Nulidades no Processo Penal
Gabarito: letra B. A Súmula 366 do STF estabelece que a citação por edital é válida mesmo sem transcrição da denúncia ou resumo dos fatos, bastando a indicação do dispositivo legal. As demais alternativas contrariam súmulas ou princípios consolidados.
Alternativa | Afirmação sobre Nulidade | Fundamento Jurídico | Correta? |
|---|
A | Deficiência da defesa é nulidade absoluta independentemente de prejuízo | Súmula 523 STF: deficiência da defesa exige prova de prejuízo | ❌ |
B | Citação por edital é válida com indicação do dispositivo legal, sem transcrição da denúncia | Súmula 366 STF | ✅ |
C | Desaforamento do júri sem audiência da defesa não é nulo | Viola contraditório e ampla defesa (art. 5º, LV, CF); gera nulidade relativa | ❌ |
D | Falta de intimação de precatória para inquirição de testemunha é nulidade absoluta | Gera nulidade relativa, dependente de prejuízo (art. 571 CPP) | ❌ |
E | Julgamento pelo júri com jurado que atuou em julgamento anterior do mesmo processo não é nulo | (Não analisado no comentário, mas a alternativa é incorreta conforme jurisprudência) | ❌ |
Alternativa A — ❌ Incorreta
Diz que a deficiência da defesa é nulidade absoluta independentemente de prejuízo. A Súmula 523 do STF dispõe exatamente o oposto: a falta da defesa é absoluta, mas a deficiência só anula o processo se houver prova de prejuízo para o réu. Portanto, a afirmação é falsa.
STF, Súmula 523:
"No processo penal, a falta da defesa constitui nulidade absoluta, mas a sua deficiência só o anulará se houver prova de prejuízo para o réu."
Alternativa B — ✅ Correta ⟵ GABARITO
A citação editalícia é considerada regular quando indica o dispositivo penal violado, mesmo que não transcreva a denúncia ou resuma os fatos. Esse é o teor da Súmula 366 do STF:
STF, Súmula 366:
"Não é nula a citação por edital que indica o dispositivo da lei penal, embora não transcreva a denúncia ou queixa, ou não resuma os fatos em que se baseia."
Portanto, a alternativa reproduz fielmente o entendimento sumulado.

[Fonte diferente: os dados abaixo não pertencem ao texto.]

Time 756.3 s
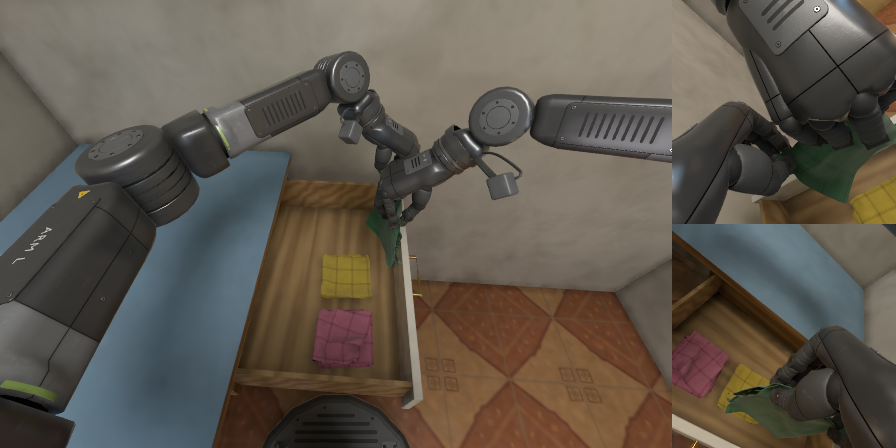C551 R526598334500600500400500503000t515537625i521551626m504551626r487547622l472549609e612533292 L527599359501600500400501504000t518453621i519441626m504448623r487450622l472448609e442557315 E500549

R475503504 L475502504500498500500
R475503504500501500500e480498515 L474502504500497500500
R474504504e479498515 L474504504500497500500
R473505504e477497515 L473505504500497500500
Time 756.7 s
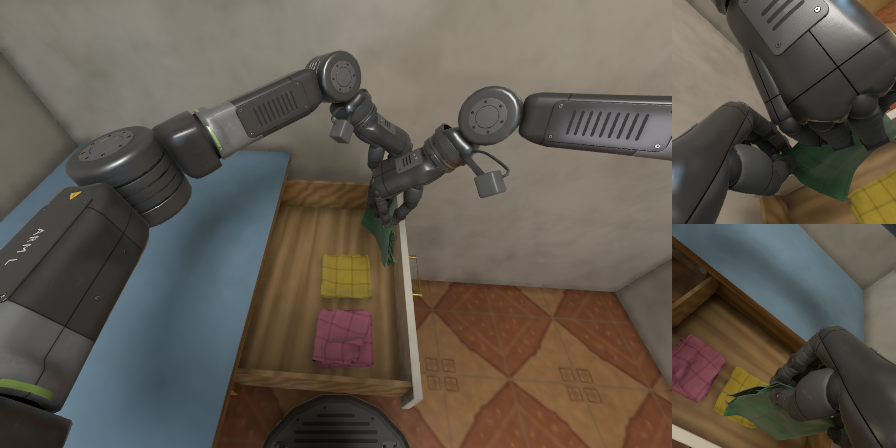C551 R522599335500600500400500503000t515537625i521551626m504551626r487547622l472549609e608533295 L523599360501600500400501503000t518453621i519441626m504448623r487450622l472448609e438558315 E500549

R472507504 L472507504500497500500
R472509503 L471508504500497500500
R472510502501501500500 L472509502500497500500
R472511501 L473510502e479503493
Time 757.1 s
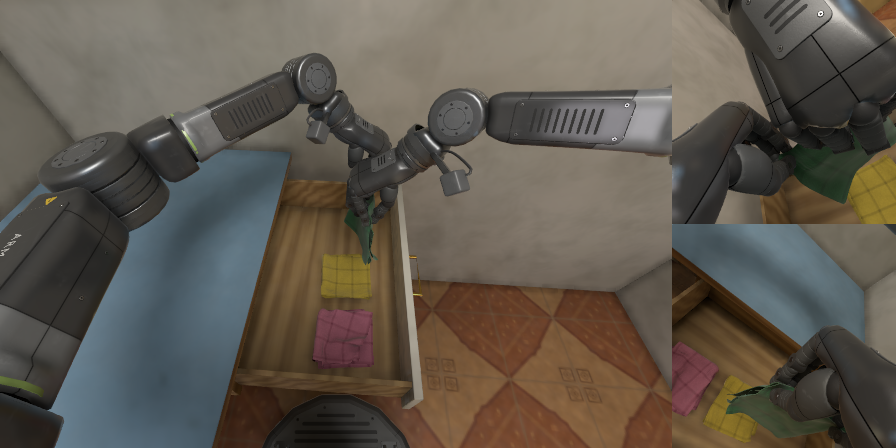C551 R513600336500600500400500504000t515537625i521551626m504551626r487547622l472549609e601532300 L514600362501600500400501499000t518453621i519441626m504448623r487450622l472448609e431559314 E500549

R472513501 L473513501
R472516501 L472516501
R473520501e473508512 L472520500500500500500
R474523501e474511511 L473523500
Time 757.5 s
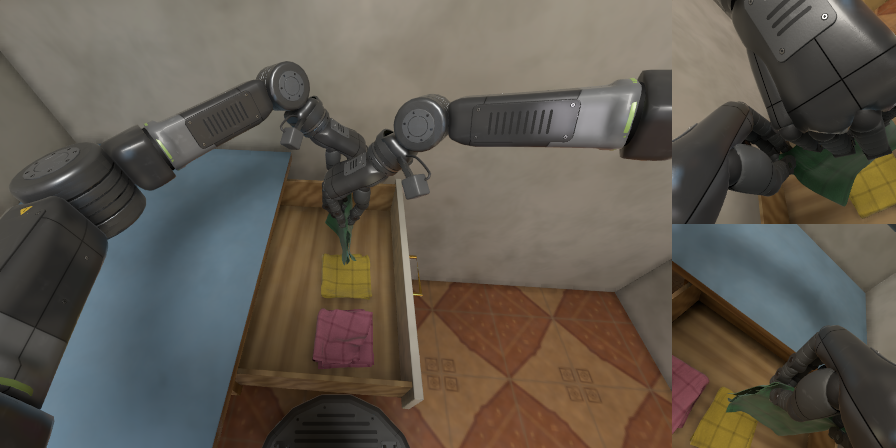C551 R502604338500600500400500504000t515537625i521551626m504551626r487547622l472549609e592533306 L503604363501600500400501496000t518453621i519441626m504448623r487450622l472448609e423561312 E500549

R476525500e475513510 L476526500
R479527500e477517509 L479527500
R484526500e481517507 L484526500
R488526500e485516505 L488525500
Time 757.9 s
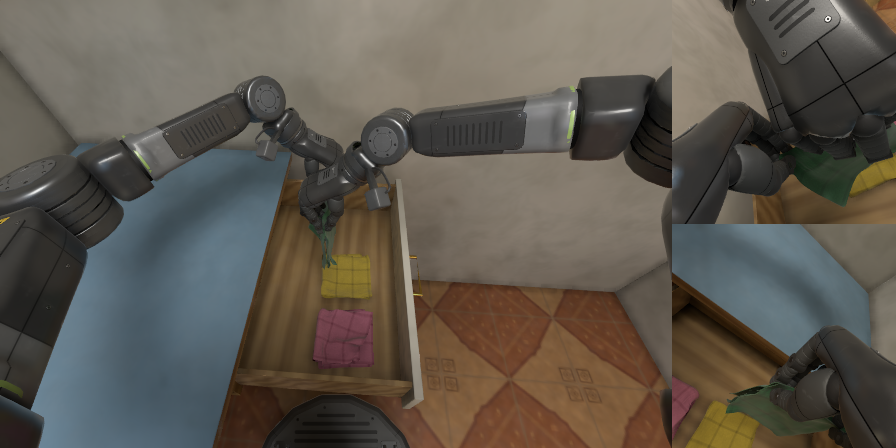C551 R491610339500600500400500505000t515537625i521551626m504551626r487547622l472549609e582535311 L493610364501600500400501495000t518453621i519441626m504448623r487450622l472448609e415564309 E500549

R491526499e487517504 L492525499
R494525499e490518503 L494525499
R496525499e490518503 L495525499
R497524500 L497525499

Alternativa C — ❌ Incorreta
A decisão de desaforamento do júri sem prévia audiência da defesa viola o contraditório e a ampla defesa (art. 5º, LV, CF). Embora o CPP não traga regra expressa no contexto fornecido, a jurisprudência majoritária considera tal nulidade relativa, mas que deve ser arguida. Contudo, a alternativa afirma que "não é nula", o que é insustentável. O desaforamento exige oportunidade de manifestação das partes; a ausência configura, no mínimo, nulidade relativa, passível de anulação se alegada no momento oportuno. Logo, a assertiva está incorreta.
Alternativa D — ❌ Incorreta
A falta de intimação da expedição de precatória para inquirição de testemunha gera nulidade relativa, não absoluta. Isso porque a nulidade depende da demonstração de prejuízo (pas de nullité sans grief) e está sujeita à preclusão, conforme o art. 571 do CPP (que prevê o momento para arguição). A alternativa, ao classificar como absoluta, erra.
Alternativa E — ❌ Incorreta
A participação de jurado que já funcionou em julgamento anterior do mesmo processo é causa de impedimento e gera nulidade. O CPP, art. 449, estabelece hipóteses de impedimento ou suspeição dos jurados; entre elas, ter funcionado em julgamento anterior do mesmo processo. O julgamento ulterior com esse jurado é nulo. A alternativa afirma o contrário, estando equivocada.
Conclusão: A única alternativa correta é a B, em conformidade com a Súmula 366/STF.